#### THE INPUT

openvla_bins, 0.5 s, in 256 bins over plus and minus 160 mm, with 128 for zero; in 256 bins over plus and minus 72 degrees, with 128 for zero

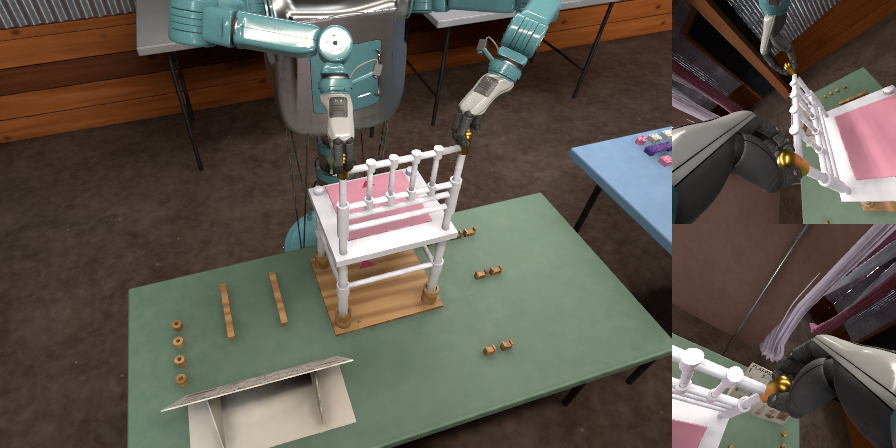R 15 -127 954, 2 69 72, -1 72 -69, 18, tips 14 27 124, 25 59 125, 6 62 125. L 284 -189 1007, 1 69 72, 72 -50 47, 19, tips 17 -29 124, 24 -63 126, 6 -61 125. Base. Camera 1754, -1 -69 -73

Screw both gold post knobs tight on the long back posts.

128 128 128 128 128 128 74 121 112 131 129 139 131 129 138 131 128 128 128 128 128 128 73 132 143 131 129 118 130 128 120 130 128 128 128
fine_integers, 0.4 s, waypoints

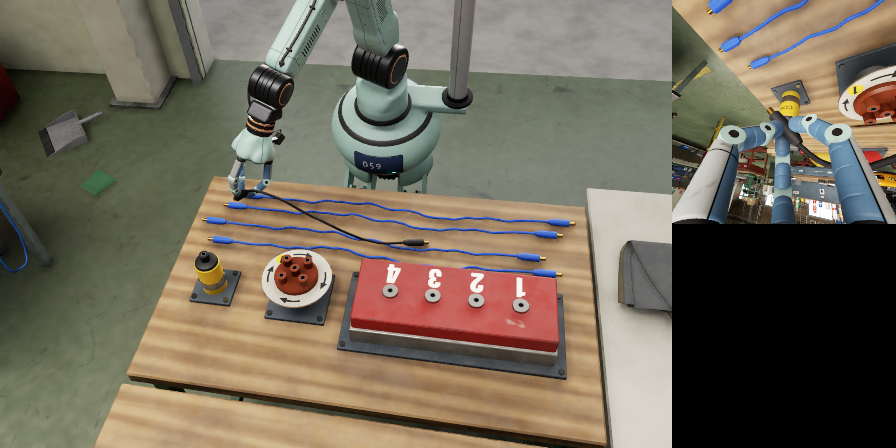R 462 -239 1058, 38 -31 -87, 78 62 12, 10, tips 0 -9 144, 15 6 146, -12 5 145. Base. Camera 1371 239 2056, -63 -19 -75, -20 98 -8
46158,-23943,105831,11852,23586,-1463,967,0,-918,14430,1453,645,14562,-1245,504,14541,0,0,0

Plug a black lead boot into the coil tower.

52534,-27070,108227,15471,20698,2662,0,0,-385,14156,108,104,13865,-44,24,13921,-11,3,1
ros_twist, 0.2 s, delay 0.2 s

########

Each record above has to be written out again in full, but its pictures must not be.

openvla_bins, 0.5 s, in 256 bins over plus and minus 160 mm, with 128 for zero; in 256 bins over plus and minus 72 degrees, with 128 for zero

R 15 -127 954, 2 69 72, -1 72 -69, 18, tips 14 27 124, 25 59 125, 6 62 125. L 284 -189 1007, 1 69 72, 72 -50 47, 19, tips 17 -29 124, 24 -63 126, 6 -61 125. Base. Camera 1754, -1 -69 -73

Screw both gold post knobs tight on the long back posts.

128 128 128 128 128 128 74 121 112 131 129 139 131 129 138 131 128 128 128 128 128 128 73 132 143 131 129 118 130 128 120 130 128 128 128
fine_integers, 0.4 s, waypoints

R 462 -239 1058, 38 -31 -87, 78 62 12, 10, tips 0 -9 144, 15 6 146, -12 5 145. Base. Camera 1371 239 2056, -63 -19 -75, -20 98 -8
46158,-23943,105831,11852,23586,-1463,967,0,-918,14430,1453,645,14562,-1245,504,14541,0,0,0

Plug a black lead boot into the coil tower.

52534,-27070,108227,15471,20698,2662,0,0,-385,14156,108,104,13865,-44,24,13921,-11,3,1
ros_twist, 0.2 s, delay 0.2 s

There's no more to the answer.